Interview: Ken Loach

JIM ROSS speaks to legendary director Ken Loach about his new feature and the politics of film.

Arts Picturehouse interview jim ross ken loach paul brannigan paul laverty Scotland the angels' share the hurt locker the king's speech whisky

Ken Loach is legend of modern British film making; a former Palmes D’Or winner still going strong in his seventies.

Famous as much for his left-wing politics as his bleak, but often uplifting and poignant, films, Loach has made more than his share of great ones since 1969’s Kes. For a man with such forthright views and a big name in British film, it is surprising he slips into the foyer of the Arts Picturehouse almost unnoticed. Shuffling around with a laptop case, it is only after staff track him down he is ushered to the mezzanine to speak to me.

He’s here to present a Q&A for his latest feature, The Angels’ Share – a tale of young Scottish down-and-outs, who plan a whisky heist to set them up for a better future. It seems a timely story in the age of austerity: showing young people have some value in society, despite trying situations. This is clearly important to Loach:

“There’s a million unemployed young people now, probably over that, and that’s not in education, not in training – just unemployed. And that means we are effectively writing them off. What work they will get is casual work, agency work, like we just with these kids at the Jubilee. Now they’re being told they have to work for no money.”

Loach is referring to the story of dozens of jobseekers and apprentices being bussed in to steward the Jubilee flotilla. Without pay and having to sleep under bridges, he describes this as, “extraordinary, I don’t think they even had that in the 1930s. They’re not political in the sense that they are members of organisations but they know that they’re being ripped off.”

httpvh://www.youtube.com/watch?v=NcQIvmR21VU

Trailer for The Angels’ Share

The Angels’ Share is a rather uplifting film by the time the end credits roll, and undoubtedly one of Loach’s lighter films in its second half. However, this is not a key part of the message. He and screewriter Paul Laverty simply wished to convey it was “unpredictable, really. The obvious thing to do is take characters like this and make a tragedy of it. We just thought you can tell the story about their situation and still make people smile.”

Now relaxed, and no longer perched uncomfortably on a sofa arm, Loach inquires about my own accent – spotting a different Scottish accent to those portrayed in his film. Showing a genuine interest in my own background, it is easy to see how he manages to put the many first time actors he has worked with, like Paul Brannigan (the lead in The Angels’ Share), at ease.
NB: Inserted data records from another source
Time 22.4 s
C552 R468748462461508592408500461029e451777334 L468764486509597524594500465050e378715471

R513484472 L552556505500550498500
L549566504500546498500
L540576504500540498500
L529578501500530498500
However, once the conversation moves into the realm of the politics of film making, Loach becomes more forthright – albeit maintaining his quiet and unassuming demeanour.

Throughout his career Loach’s work has been described, lazily in my view, as ‘political’ and that of a ‘social realist’ – the latter being a tag he predictably rejects. “I’d like to annihilate that term, along with ‘gritty’. I’d happily never see them again. I think it just becomes a substitute for thinking – a pigeonhole.”
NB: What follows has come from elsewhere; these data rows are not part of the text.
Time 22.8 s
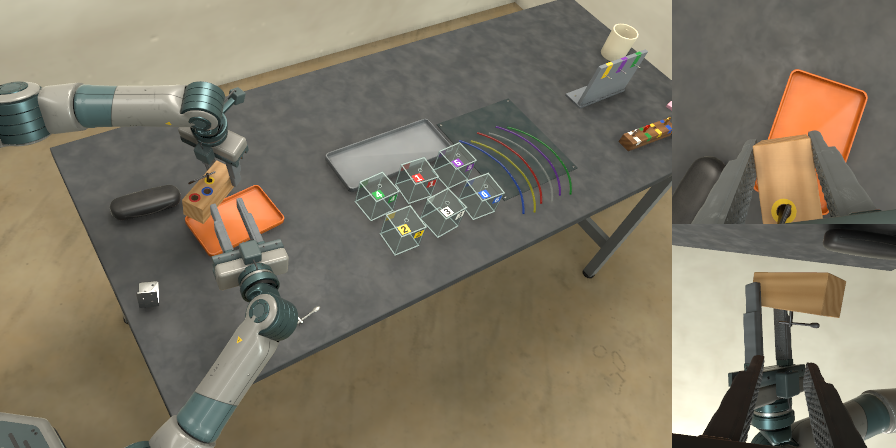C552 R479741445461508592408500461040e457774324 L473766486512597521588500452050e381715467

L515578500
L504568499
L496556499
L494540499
Although he doesn’t deny his work is political, what gets Loach talking passionately is the way other films are considered apolitical when he views them as anything but: “[‘Political’] is a lazy euphemism for left wing because all the films about posh people with no visible means of support are apparently not. Like The King’s Speech, which I think is a pretty right-wing film – it endorses the idea of monarchy and gives itself a cheer when he manages to string two words together.”

Loach emphasises that “to have a healthy cinema is to have a challenging cinema”, before making note also of 2010 Best Picture winner The Hurt Locker. “I mean, the Oscar was dedicated to the American military. Never mind all the illegal wars, the million people illegally killed in Iraq – let’s dedicate it to the American military. That identifies the starting point for the film.”

A meticulous director, Loach leaves briefly to scurry around the projection rooms and lurk at the back of the screening – worried that the sounds levels for his film are set too low, and The Angels’ Share will have “no presence”. This stems from comparison to American films such as Prometheus, showing in another screen, which are “terribly loud”.

Loach may be a political animal, but first and foremost he is a film maker, and a damn fine one at that.